Imagine the scene: you see a bloke sprinting down the street past you, clutching a handbag he's just swiped from an elderly lady. You get a good look at his face, but would you be able to accurately describe it in detail to a police sketch artist?
It'd be even harder if you had merely met the man and not realised he was a crim at the time.
Photofit drawings are only about nine per cent accurate according to one study. And their digital counterparts are generally poorer quality too, with only five per cent accuracy.
When Nic was in the office, I had no interaction with him but I remember noticing him around the office.
We often have people come in to survey the building, so I didn't think anything of it.
I was so shocked when I found out what was going on – I didn't feel like I had any memory of his face at all.
As Nelson and I got started with the drawing, I was able to piece it together a little bit. I had no idea about his eye colour, but remembered that his hair was blond and tousled.
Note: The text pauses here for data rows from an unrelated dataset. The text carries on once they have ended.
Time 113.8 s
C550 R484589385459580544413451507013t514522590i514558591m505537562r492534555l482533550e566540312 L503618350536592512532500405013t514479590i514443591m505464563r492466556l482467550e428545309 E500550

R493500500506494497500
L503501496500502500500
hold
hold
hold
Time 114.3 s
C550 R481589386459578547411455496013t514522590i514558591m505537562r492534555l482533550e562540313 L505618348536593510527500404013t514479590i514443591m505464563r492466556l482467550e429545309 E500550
He was a tall, tanned guy of average weight with facial hair wearing a hoodie. When I saw what he actually looked like, I couldn't help but laugh. I was way off, but I was the only one to get his hoodie right!
Despite chatting to Nic for around five minutes, I couldn't remember what he looked like.
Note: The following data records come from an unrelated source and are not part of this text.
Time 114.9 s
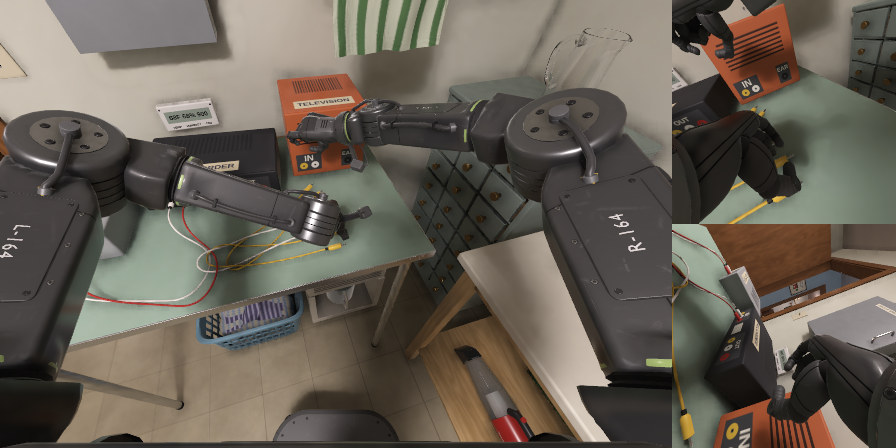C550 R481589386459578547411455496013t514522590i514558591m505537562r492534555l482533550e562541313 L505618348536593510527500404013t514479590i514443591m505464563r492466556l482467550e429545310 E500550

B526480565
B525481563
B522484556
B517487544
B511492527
It's hard to remember someone without having a reason to. It wasn't like he committed a crime – he was a lovely guy who we thought was fixing the air con!
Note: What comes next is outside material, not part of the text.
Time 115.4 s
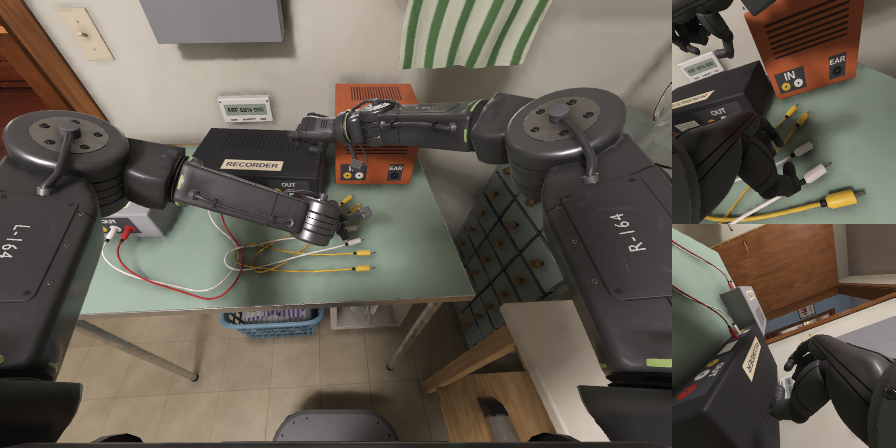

All I could remember was how I thought he was skinny with boyish features and well-groomed blond hair. I remember he had bright blue eyes.
When I was trying to describe Nic to Nelson, I felt the pressure to be helpful. The more I thought about his features, the more confused I became.
When I saw a picture of what he actually looked like, I could see that I had some details right, but my drawing made him look younger and more clean-cut than he really was.
I saw Nic chat to a few people in the office, but I didn't speak to him myself.
I was unsure about describing him at first, but with some prompts from Nelson I was able to jog my memory.
I thought he had dark eyes, either brown or deep hazel, facial hair around his chin and short dishwater-blond hair.
I remembered that he was wearing a dark blue polo shirt. As soon as I saw the photo, I knew I'd made mistakes.
The nose was too thin and he was in a hoodie, but I swear he was in the shirt!
As soon as I found out he was an actor, I knew I was in trouble.
Although I knew I'd seen him and even spoken to him, I had no idea what he looked like.
My whole encounter with Nelson was a complete guess. I thought that Nic might have had dark brown hair, brown eyes and a pale, skinny face. Most handymen wear polo shirts, so I guessed that he was wearing one.
I knew my sketch would be way off and I was right. Nic looked completely different! My sketch even looked like another member in our team.
"When I saw how the witnesses had described me in the drawings, I was pretty blown away by how different they all were – and that none of them actually looked too much like me.
I don't have any inkling to commit a crime in real life, but now I know if I did, I don't have to be too worried about anyone seeing me!"